The idea of combining information from different look-back periods has already ap-peared in the literature before. Han, Zhou, and Zhu (2016) show economic gains when combining informations from short, intermediate and long-term look-back periods to build cross-sectional momentum strategies. More recently, the works of Garg, Goulding, Harvey, and Mazzoleni (2020) and Garg, Goulding, Harvey, and Mazzoleni (2021) explore the impacts of turning points on time series momentum strategies. They show evidences of an increase in the presence of trend breaks in the last decade, leading to a negative impact on final portfolio performance. It happens due to the fact that after a trend reverses its direction, trend-following strategies tend to place bad bets since past momentum can reflect an old and inactive trend direction. The authors propose a trading rule where information of both fast and slow momentum look-back periods are considered if it identifies a turning point. Also, by the use of a machine learning technique, the work of Jiang, Kelly, and Xiu (2020) use stock-level prices images to detect future price directions instead of using returns information. They apply a convolutional neural network model to classify future return signals and perform a cross-sectional portfolio strategy based on these signal predictions. The authors found robust evidences that image-based predictions are powerful to predict future returns. Additionally to the increase in trend breaks in the last decade, in Section 5 we also discuss a topic not well explored by the academic literature on time series momentum: the impacts of the 2009 market rebound on portfolio performance and drawdowns. Similar to the momentum crash observed on cross-sectional momentum strategies after the Great Financial Crisis (Barroso and Santa-Clara, 2015 and Daniel and Moskowitz, 2016) , traditional time series momentum portfolios also suffered from strong trend breaks, leading to huge losses as soon as old negative trends reverted to positive ones. Motivated by the literature on time-series momentum and return predictability, our goal is to provide an econometric solution to deal with trend reversals, minimizing portfolio drawdowns.

The great advantage of our classifier model compared to the works mentioned above is its ability to sequentially learn the importance of each look-back period individually and for each asset in parallel.

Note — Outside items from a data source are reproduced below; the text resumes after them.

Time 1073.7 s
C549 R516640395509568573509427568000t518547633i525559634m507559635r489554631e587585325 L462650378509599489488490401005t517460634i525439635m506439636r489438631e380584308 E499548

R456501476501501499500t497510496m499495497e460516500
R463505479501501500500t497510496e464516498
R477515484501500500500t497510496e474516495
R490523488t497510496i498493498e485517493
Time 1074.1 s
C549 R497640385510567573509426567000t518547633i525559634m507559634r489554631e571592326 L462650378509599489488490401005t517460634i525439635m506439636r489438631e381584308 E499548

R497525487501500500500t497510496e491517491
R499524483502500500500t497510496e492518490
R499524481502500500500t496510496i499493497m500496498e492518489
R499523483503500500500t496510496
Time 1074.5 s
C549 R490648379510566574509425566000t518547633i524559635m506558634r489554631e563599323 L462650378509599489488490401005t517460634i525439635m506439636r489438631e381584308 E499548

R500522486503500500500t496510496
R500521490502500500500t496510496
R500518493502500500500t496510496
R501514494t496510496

Using a dynamic model, we are able to understand the timevarying behavior among different momentum speeds individually and assign higher or lower speed probabilities which are updated from most recent data observations. Hence, as soon as a market correction or rebound seems to appear in the data, slower momentum measures start to receive lower probabilities while faster momentum probabilities increase, influencing final predictions. Therefore, the dynamic classifier approach is able to deal with turning points problems in a customizable and automatic fashion. Also, by allowing time-varying parameters, the model introduces higher flexibility to capture pos-itive or negative relations among past accumulated returns and future returns. Hence, for some periods of time, past returns can induce reversal but in others, momentum.

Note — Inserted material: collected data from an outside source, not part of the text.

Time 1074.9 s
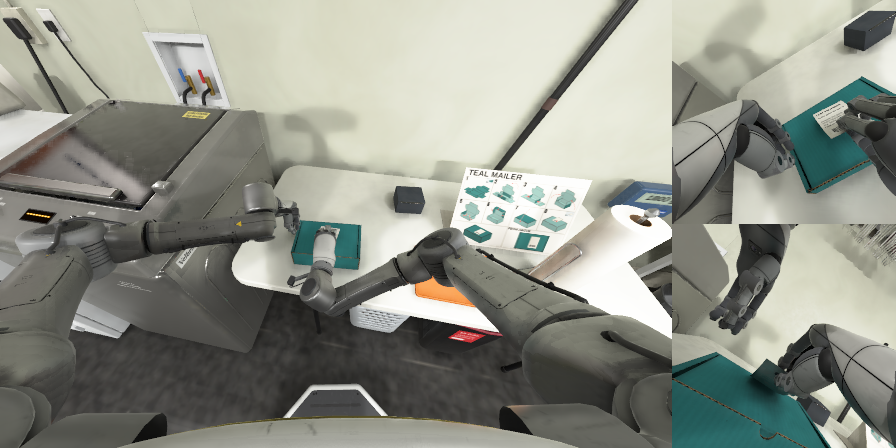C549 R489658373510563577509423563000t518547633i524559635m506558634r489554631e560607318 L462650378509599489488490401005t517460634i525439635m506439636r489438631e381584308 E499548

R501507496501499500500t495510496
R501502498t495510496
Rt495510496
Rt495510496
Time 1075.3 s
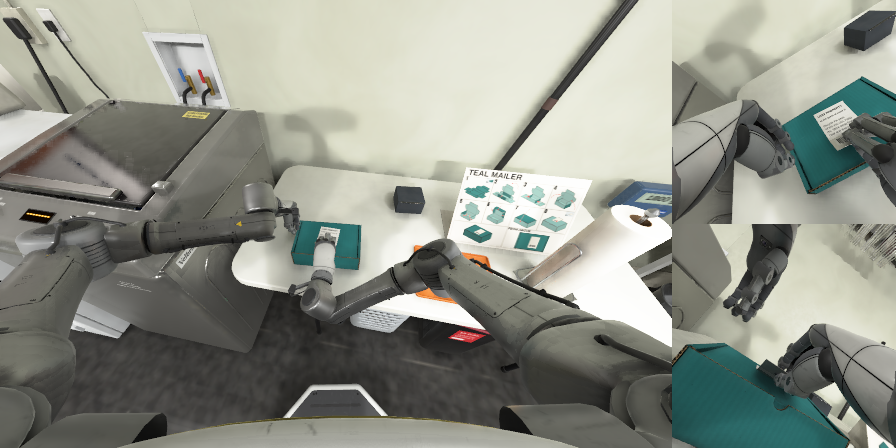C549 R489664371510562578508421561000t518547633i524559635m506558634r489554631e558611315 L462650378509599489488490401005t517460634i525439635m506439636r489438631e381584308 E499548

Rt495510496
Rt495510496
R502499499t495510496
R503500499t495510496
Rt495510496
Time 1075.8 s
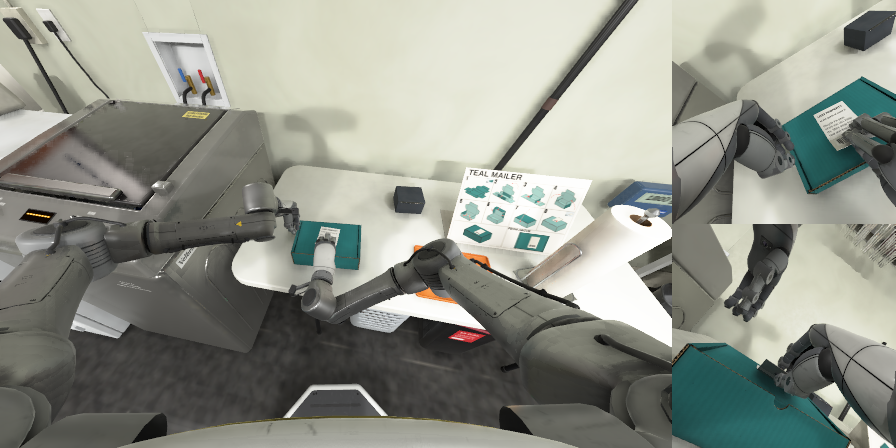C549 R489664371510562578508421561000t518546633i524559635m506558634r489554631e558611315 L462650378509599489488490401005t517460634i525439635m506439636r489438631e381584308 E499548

Using futures data from 1980 to September 2020 on 56 assets across four asset classes (equity indices, commodities, currencies and government bonds) we build time-series momentum strategies using information from our dynamic classifier model and compare with the standard naive time-series momentum where the investor just buy or sell each asset based on specific previous returns. We show that the dynamic classifier approach not only produces better out-of-sample accuracy about the future return directions, but also improves significantly portfolio performances. The model specification using timevarying parameters and DMS to predict future trend signals generated a 52% increase in annualized out-of-sample Sharpe ratios compared to the naive approach benchmark. The constant parameter counterpart of the DMS approach also performed quite well, delivering a 44% Sharpe ratio increase compared to the benchmark. We also show that by the use of DMS or DMA, our dynamic binary classifier was able to explore sudden turning points during the 2009 momentum crash. While the naive time series momentum strategy produced strong losses during the crash period (25% of cumulative return losses in 16 months), applying dynamic momentum speed selection with time-varying parameters earned 22% of total cumulative return gains in the same period. Finally, in the same spirit of Fleming, Kirby, and Ostdiek (2001) , we show that a mean-variance investor will be willing to pay 425 basis points as annualized management fee to switch from the standard naive time-series momentum strategy to our dynamic classifier approach with timevarying parameters and look-back period selection.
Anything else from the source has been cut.